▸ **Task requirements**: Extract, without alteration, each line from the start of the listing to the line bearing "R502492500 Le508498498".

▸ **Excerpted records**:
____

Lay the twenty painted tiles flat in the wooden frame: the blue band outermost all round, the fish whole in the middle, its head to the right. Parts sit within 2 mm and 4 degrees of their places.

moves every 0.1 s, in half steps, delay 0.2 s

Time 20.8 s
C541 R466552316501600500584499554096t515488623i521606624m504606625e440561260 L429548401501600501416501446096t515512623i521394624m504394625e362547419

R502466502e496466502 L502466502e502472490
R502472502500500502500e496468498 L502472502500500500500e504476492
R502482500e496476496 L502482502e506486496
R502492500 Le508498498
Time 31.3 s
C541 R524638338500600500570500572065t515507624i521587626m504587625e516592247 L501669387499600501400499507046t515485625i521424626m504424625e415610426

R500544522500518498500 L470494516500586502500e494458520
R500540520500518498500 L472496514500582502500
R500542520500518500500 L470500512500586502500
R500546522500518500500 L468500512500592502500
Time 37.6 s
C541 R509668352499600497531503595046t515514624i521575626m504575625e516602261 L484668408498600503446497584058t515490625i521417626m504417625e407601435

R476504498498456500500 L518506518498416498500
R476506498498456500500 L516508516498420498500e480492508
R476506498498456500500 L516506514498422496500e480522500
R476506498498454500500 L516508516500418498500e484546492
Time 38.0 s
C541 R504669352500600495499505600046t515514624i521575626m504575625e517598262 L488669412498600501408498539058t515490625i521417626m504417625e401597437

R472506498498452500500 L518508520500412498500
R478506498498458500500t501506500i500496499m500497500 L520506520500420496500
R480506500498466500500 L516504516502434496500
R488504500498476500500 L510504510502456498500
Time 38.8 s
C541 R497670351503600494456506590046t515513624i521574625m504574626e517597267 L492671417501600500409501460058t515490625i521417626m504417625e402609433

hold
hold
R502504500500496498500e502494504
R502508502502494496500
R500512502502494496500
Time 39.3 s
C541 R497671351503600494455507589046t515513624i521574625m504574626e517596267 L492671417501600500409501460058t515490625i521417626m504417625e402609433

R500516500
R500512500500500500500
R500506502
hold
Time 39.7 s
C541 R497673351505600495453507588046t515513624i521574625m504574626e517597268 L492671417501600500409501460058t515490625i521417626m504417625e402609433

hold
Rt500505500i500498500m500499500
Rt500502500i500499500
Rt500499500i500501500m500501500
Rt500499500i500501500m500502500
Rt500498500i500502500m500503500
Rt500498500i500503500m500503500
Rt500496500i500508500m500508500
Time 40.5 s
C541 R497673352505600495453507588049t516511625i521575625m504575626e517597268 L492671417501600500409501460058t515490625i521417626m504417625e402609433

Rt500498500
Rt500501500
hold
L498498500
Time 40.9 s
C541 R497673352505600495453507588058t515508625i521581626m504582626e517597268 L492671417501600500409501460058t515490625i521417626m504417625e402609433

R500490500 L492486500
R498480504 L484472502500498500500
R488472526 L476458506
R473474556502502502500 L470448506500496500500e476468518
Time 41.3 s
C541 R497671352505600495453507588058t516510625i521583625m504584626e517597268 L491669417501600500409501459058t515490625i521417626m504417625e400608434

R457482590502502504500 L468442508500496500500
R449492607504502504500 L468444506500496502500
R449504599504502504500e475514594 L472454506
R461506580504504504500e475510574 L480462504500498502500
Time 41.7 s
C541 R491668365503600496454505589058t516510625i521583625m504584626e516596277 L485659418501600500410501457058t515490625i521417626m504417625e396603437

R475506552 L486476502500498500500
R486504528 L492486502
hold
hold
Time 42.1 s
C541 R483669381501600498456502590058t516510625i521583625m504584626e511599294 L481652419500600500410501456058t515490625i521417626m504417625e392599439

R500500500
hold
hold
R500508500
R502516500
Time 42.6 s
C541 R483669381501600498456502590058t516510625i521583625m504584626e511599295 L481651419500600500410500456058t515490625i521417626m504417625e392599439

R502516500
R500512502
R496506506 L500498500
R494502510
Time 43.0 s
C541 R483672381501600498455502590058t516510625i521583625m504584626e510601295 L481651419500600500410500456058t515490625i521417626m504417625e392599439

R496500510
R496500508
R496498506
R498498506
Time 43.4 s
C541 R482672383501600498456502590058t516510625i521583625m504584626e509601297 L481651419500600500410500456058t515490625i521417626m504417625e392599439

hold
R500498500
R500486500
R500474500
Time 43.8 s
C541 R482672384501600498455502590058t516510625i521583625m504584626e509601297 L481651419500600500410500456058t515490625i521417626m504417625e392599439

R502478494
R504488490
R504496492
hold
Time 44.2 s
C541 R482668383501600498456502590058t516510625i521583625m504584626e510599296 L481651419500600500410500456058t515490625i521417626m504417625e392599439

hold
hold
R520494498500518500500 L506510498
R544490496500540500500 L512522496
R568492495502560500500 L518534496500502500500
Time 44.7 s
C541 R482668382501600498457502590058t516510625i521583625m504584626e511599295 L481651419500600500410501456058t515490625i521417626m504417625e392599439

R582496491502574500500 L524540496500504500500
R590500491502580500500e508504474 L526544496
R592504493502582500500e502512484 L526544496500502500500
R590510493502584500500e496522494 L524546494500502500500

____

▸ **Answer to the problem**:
Lay the twenty painted tiles flat in the wooden frame: the blue band outermost all round, the fish whole in the middle, its head to the right. Parts sit within 2 mm and 4 degrees of their places.

moves every 0.1 s, in half steps, delay 0.2 s

Time 20.8 s
C541 R466552316501600500584499554096t515488623i521606624m504606625e440561260 L429548401501600501416501446096t515512623i521394624m504394625e362547419

R502466502e496466502 L502466502e502472490
R502472502500500502500e496468498 L502472502500500500500e504476492
R502482500e496476496 L502482502e506486496
R502492500 Le508498498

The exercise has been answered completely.